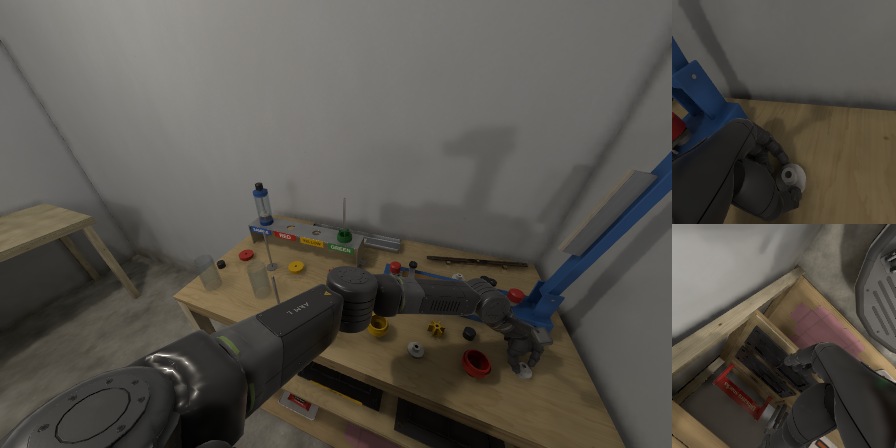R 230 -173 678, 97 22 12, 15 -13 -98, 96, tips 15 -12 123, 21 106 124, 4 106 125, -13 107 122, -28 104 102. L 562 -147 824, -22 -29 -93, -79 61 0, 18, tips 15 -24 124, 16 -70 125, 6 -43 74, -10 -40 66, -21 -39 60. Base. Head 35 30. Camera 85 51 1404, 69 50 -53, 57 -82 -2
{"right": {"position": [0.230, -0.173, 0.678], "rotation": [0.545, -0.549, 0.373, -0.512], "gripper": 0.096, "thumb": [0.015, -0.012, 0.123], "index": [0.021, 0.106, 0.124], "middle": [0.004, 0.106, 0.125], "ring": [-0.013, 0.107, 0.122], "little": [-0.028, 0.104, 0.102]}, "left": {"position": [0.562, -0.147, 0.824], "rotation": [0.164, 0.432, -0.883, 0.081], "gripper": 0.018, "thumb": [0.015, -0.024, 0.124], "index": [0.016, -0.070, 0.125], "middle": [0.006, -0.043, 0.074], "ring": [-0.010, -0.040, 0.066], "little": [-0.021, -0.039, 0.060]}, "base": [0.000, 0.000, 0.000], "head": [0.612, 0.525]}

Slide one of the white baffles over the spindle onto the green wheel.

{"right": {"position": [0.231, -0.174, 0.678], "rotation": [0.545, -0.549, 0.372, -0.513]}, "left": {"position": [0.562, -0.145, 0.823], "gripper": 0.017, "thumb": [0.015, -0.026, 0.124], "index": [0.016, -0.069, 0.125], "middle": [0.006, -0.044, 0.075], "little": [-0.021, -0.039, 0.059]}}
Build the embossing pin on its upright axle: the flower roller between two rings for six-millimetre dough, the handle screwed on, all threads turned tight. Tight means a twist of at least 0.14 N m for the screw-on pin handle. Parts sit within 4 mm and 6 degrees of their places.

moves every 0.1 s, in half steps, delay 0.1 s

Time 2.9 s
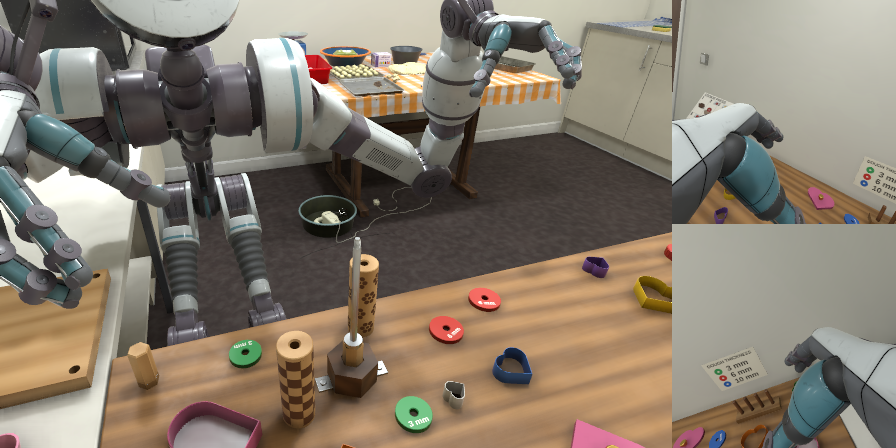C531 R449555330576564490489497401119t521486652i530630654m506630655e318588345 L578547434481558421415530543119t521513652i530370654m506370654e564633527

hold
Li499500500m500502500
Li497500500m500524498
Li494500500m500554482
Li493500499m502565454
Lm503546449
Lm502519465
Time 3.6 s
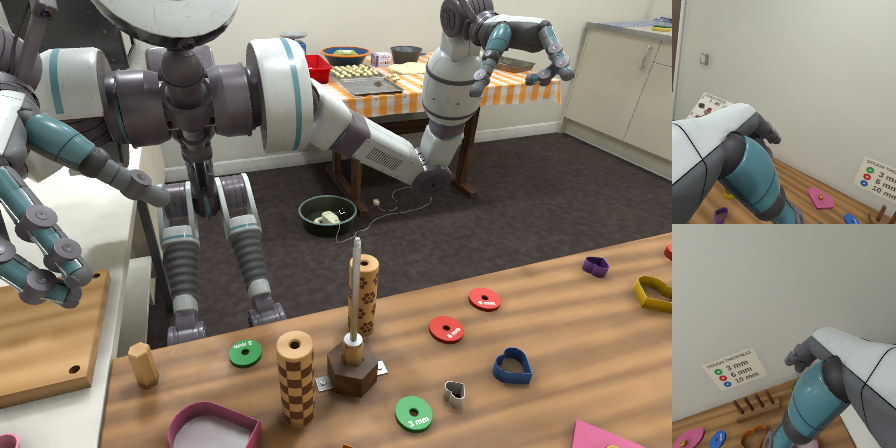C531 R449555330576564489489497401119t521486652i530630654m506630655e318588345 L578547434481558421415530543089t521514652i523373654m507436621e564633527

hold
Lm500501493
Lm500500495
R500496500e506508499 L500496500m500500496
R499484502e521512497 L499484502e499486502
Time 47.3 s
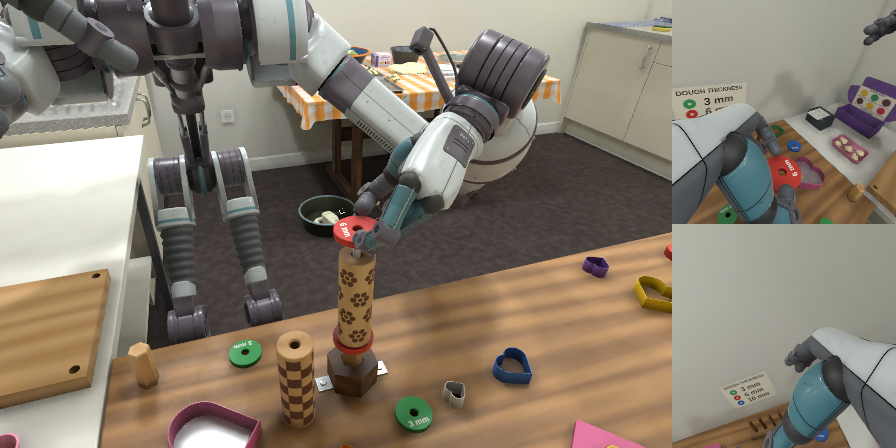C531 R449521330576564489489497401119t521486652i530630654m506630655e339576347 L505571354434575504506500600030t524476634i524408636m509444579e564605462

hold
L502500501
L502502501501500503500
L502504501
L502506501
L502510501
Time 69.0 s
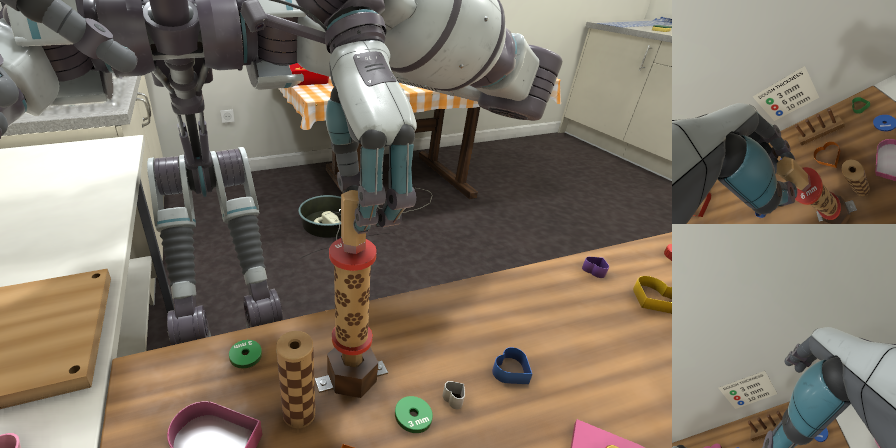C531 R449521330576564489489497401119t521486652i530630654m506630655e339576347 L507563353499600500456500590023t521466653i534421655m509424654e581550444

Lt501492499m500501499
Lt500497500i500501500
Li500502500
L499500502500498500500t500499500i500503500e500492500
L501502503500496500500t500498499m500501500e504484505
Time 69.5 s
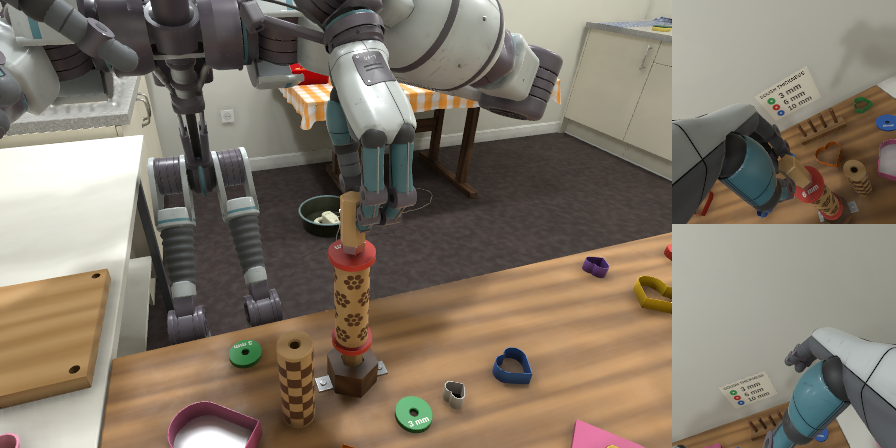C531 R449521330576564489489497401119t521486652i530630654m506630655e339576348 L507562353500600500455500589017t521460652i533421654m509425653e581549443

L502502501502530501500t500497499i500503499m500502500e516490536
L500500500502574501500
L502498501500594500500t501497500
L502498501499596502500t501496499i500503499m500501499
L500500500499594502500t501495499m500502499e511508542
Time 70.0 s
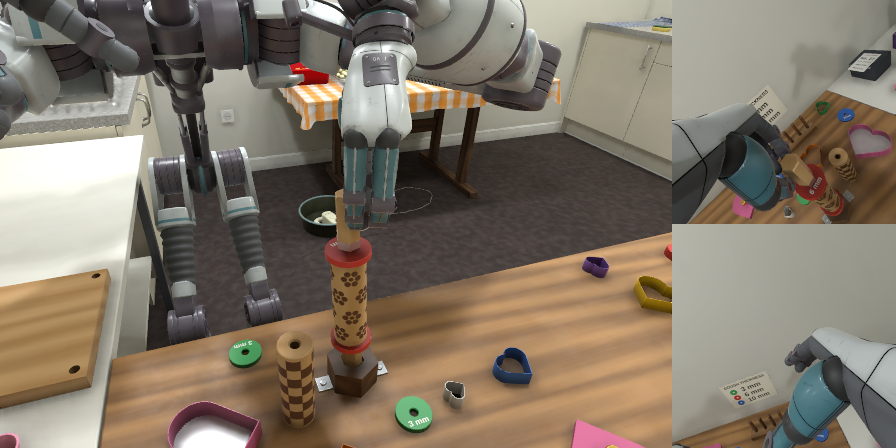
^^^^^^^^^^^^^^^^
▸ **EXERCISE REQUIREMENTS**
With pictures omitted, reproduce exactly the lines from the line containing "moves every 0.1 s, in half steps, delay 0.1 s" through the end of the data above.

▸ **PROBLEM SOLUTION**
moves every 0.1 s, in half steps, delay 0.1 s

Time 2.9 s
C531 R449555330576564490489497401119t521486652i530630654m506630655e318588345 L578547434481558421415530543119t521513652i530370654m506370654e564633527

hold
Li499500500m500502500
Li497500500m500524498
Li494500500m500554482
Li493500499m502565454
Lm503546449
Lm502519465
Time 3.6 s
C531 R449555330576564489489497401119t521486652i530630654m506630655e318588345 L578547434481558421415530543089t521514652i523373654m507436621e564633527

hold
Lm500501493
Lm500500495
R500496500e506508499 L500496500m500500496
R499484502e521512497 L499484502e499486502
Time 47.3 s
C531 R449521330576564489489497401119t521486652i530630654m506630655e339576347 L505571354434575504506500600030t524476634i524408636m509444579e564605462

hold
L502500501
L502502501501500503500
L502504501
L502506501
L502510501
Time 69.0 s
C531 R449521330576564489489497401119t521486652i530630654m506630655e339576347 L507563353499600500456500590023t521466653i534421655m509424654e581550444

Lt501492499m500501499
Lt500497500i500501500
Li500502500
L499500502500498500500t500499500i500503500e500492500
L501502503500496500500t500498499m500501500e504484505
Time 69.5 s
C531 R449521330576564489489497401119t521486652i530630654m506630655e339576348 L507562353500600500455500589017t521460652i533421654m509425653e581549443

L502502501502530501500t500497499i500503499m500502500e516490536
L500500500502574501500
L502498501500594500500t501497500
L502498501499596502500t501496499i500503499m500501499
L500500500499594502500t501495499m500502499e511508542
Time 70.0 s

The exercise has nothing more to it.